Economists' under-estimation of key US economic reports may have come to a screeching halt yesterday. The manufacturing PMI was revised lower, and the ISM for manufacturing fell, while economists had looked for a small gain. New orders and employment slowed. Construction spending rose by a minor by 0.2% in March, an eighth of the rise the median forecast called for in the Bloomberg survey. Yet, these are noisy reports and do not really shake the confidence that the US economy is accelerating. Perhaps the most important data point yesterday was not about the supply-side but demand. To wit, US April auto sales soared to 18.5 mln vehicles (seasonally adjusted annual rate). It was well above expectations, which anticipated a decline after March's stronger than expected 17.75 mln pace. It was only the 10th time since the end of 1999 that US auto sales surpassed the 18 mln-mark, and it was the highest since July 2005. These are not all household purchases, of course. There are reports that rental fleets have been buyers of new and used cars.
Today's US reports include the US March trade balance, and another record shortfall is expected. It will be the second one in excess of $70 bln. Recall in 2019, the US recorded an average monthly trade deficit of $48.1 bln. March factory and final durable goods orders are also on tap. The release of Q1 GDP last week steals whatever thunder these reports have. That said, GDP revisions often stem from trade and inventories. Canada reports March building permits and merchandise trade figures. Canada's trade balance swung into surplus in January and February by over C$1 bln and might be half as large in March. Canada reported an average monthly deficit of C$1.28 bln in 2019. It more than doubled last year to average C$3.1 bln. The highlight for both countries is the employment report at the end of the week.

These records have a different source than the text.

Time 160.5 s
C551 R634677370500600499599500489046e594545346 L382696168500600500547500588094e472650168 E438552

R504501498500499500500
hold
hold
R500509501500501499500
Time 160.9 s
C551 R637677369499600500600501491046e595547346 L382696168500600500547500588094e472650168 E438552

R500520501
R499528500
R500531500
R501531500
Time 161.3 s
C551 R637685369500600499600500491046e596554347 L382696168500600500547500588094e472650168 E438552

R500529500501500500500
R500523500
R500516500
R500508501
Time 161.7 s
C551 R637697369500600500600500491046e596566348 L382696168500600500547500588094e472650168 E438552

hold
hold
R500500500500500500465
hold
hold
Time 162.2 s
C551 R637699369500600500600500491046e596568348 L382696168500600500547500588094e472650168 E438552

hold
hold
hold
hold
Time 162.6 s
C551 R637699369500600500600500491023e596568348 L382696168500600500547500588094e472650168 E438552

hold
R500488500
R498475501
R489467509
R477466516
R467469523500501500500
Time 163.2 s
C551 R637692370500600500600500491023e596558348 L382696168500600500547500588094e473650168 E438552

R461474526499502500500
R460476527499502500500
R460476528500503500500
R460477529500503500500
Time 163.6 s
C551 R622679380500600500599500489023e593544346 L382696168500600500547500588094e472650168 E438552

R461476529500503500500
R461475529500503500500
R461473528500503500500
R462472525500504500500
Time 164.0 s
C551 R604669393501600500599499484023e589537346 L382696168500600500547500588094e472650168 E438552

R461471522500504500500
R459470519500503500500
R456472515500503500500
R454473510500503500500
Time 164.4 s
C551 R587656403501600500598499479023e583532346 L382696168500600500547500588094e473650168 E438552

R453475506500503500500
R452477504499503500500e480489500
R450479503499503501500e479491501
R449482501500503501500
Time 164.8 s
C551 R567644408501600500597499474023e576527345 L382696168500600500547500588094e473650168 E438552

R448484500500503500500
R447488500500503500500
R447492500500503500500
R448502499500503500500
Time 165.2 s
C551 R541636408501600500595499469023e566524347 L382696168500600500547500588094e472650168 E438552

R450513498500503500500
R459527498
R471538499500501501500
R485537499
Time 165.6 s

The US dollar continues to carve out a shelf in the CAD1.2265-CAD1.2275 band. It reached a four-day high of a little more than CAD1.2325 today. Initial resistance is seen in the CAD1.2340-CAD1.2360 area. There is a large option (~$975 mln) at CAD1.23 that expires tomorrow. The greenback reversed lower yesterday after peaking near MXN21.3170. It finished close to MXN20.1625 and has come back bid today. It poked through MXN20.30 in Asia before coming back off in European turnover. It held MXN20.22 on the pullback and looks poised to rechallenge yesterday's high in North America today. The data highlight for the week in Mexico is the April CPI figures on Thursday.